In our previous Three Body Problem post we looked at the continuum on which these technologies sit. In this post we’ll dive deeper into the relative strengths (and weaknesses) of each, to help us understand how to compose them to best effect. Let’s get started…
Centralized solutions include virtually all existing applications and all use of existing on-premise and cloud services.
These solutions span the classic range of IT infrastructure: Operational databases, data warehouses for analytics, compute, file storage, and more. Cloud-based centralized services and application designs will continue to be the majority of your company’s IT portfolio for durable, structural reasons:
- Centralized solutions will always offer the highest throughput and lowest latency and cost structure. This is an unsurprising conclusion, because the compute, storage, and network requirements and costs are obviously minimized when an application or IT solution is “talking to itself”: With no need to replicate, achieve agreement, or transmit code or data to other geographies or parties, latency and cost are minimized, throughput and bandwidth are maximized, and costs are tightly enveloped to just what is required for the underlying storage and compute needed to perform the actual function.
- Centralized solutions have trivial solutions for many privacy, security, and governance controls: The firewall. A large percentage of data – and the vast majority of systems and services – within a company are never exposed to the outside world. Without intending to minimize the challenges of securing modern IT infrastructure, it is still easy to see that keeping wholesale systems inside the firewall is far easier than operating public or shared infrastructure and having to make row-by-row and API-call-by-API-call decisions regarding what to expose or hide. Centralized IT will always offer easier ways to “keep private things private” than trying to make data public while also keeping it hidden from prying eyes, as would be required when using a public chain to store data. Complex cryptography approaches, such as zkSNARKS or homomorphic encryption, will never fully replace straightforward firewalls because they are inherently more costly and complex on a per-transaction or per-application basis.
- Centralized solutions offer the fastest innovation and development speed. Again, this is obvious after a moment of reflection: If a company needs to seek permission from others – especially a worldwide consortium of protocol developers, miners, and node operators with wildly disparate needs and economic goals – to make a change, change is inherently going to be slow, incremental, and fraught with challenges. When the only person a department or company needs to consult with is themselves, adopting a newly launched cloud service, integrating with another system, or adjusting an authentication solution will be as fast and efficient as possible.
- Centralized solutions are intermediate in their environmental impacts.** Because they typically serve only their owner and need to scale to maximum potential usage rates, centralized systems often suffer from low utilization, with 10-15% (i.e., 85-90% waste) being typical for enterprises. This makes them worse than cloud-based private chains (see below) but better than legacy public chains based on environmentally destructive Proof of Work algorithms.

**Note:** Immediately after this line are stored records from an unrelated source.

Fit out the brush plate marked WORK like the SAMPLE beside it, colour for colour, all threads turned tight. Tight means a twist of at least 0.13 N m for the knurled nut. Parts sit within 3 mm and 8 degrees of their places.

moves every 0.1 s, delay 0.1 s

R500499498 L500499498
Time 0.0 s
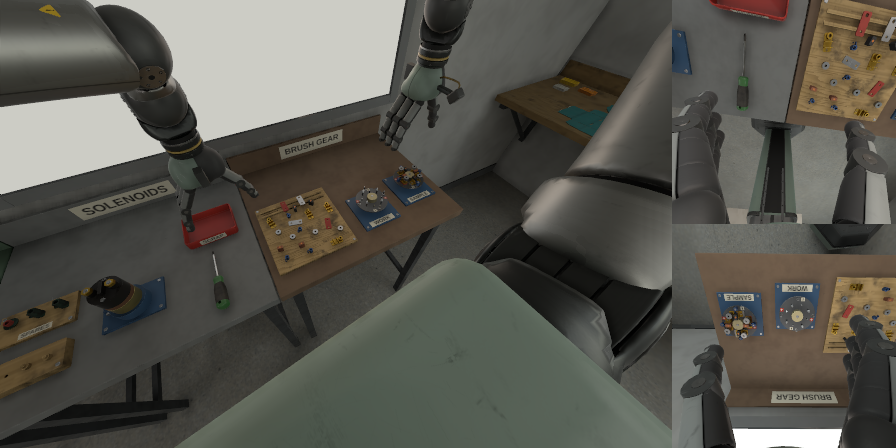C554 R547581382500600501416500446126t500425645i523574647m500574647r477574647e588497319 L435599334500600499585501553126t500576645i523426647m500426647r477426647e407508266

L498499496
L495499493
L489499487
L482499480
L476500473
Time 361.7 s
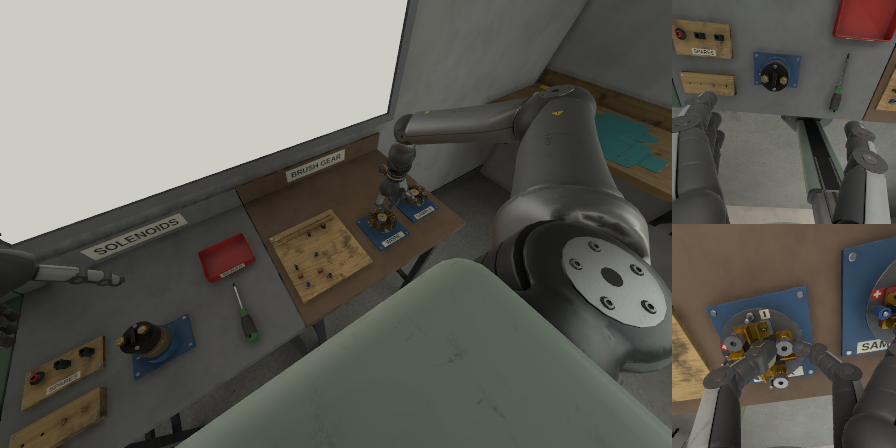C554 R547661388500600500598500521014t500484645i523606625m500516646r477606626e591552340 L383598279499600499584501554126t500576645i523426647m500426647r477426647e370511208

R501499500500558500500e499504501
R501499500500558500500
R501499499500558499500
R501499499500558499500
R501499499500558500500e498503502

Private/permissioned chains occupy an important space between centralized services and fully public chains. Because they support a controlled population of business partners – such as the part suppliers, logistics providers, and manufacturing partners in a supply chain relationship – they make data sharing much easier than for centralized IT, where creating a “single source of truth” from the raw building blocks of cloud or on-prem infrastructure is a heavy lift.
Precisely because this population is limited (and because private chains specialize in asymmetric sharing patterns), the challenges of trying to place “private information in a public space” that would occur with a public cloud doesn’t need to be solved, eliminating the requirement to adopt complex approaches such as zkSNARKs.

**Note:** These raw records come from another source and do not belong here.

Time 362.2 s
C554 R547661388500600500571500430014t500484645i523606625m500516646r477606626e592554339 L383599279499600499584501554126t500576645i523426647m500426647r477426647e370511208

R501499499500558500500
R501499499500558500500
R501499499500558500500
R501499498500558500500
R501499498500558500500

Let’s take a look at where private chains excel:
- Private chains offer a single source of truth among business partners for operational data. Because they can replicate large amounts of data with high throughput and low latency (unlike public chains), private chains make it easier to share operational data in real time. Smart contracts make it easy for partners to also share common policies, workflows, and data integrity constraints, none of which need be exposed to the public.
- Private chains offer the most sophisticated data privacy, data protection, and data governance of all three options. Because private chains are designed from the ground up with selective information sharing as a key feature, they generally have far more sophisticated (and well tested) data controls than “roll your own” centralized solutions built in-house or public chains, with their one-size-fits-all symmetric key encryption. Private chains delivered as SaaS solutions get all the conventional SaaS economic benefits of amortizing the costs of building, securing, and maintaining complex governance and data access controls over many customers, a benefit unavailable to one-off centralized solutions.

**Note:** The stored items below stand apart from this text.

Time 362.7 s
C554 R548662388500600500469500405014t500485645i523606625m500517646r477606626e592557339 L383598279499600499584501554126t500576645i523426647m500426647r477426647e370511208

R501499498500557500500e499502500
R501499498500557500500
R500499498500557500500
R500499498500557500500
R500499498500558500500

- Private chains offer balanced innovation speed with rapid development time. It may seem odd at first blush, but private chains usually offer the fastest time to market: They require less manual buildout than a built-from-scratch centralized application, while offering more built-in capabilities (especially when offered in a SaaS deployment model) than a public chain, making them the closest to a working solution out of the box. Private chain users can innovate as fast as their joint decision making allows, without the overhead of buy-in from miners, node operators, and open source developers who could be anywhere on the planet, and who may not align with the business partnership’s needs particularly well.
- Private chains can offer the lowest infrastructure costs and environment footprint of all three categories. It may seem odd that the “intermediate” solution is better than either of the extremes, but private chains have the unique advantage that they can be delivered as SaaS offerings. This enables them to offer fast innovation, minimal operational burdens (or infrastructure costs), and to take advantage of multi-tenanted approaches that offer significant economies of scale to users at high degrees of utilization. By contrast, centralized IT teams can rarely achieve the breadth and variety of use to achieve high utilization. Public chains, especially those that, like Ethereum, rely on Proof of Work to mint transactions, can have devastatingly large environmental impacts, and all public chains replicate data everywhere, regardless of consumption or access patterns, which can create a much higher carbon footprint than the highly targeted replication of a private chain.
Not all applications or solutions require placing data into a planet-spanning public record, but when they do, public chains offer the broadest degree of sharing, and require the least amount of trust, to achieve this outcome.
- Public chains are best for sharing public and permanent information. With broad replication across geopolitical boundaries, nation states, cloud service providers, and a mix of both corporate and individual ownership, public chains such as Ethereum effectively create a public and permanent (irreversible and irrefutable) archive, which is why they’re used for cryptocurrencies. Everywhere they’re stored, these facts are held in the same order, so it’s also possible to establish cause and effect (i.e., whether one fact came before or after another fact), making it possible to model and audit changes in ownership, such as transfers of value or the ownership of objects, both real and virtual.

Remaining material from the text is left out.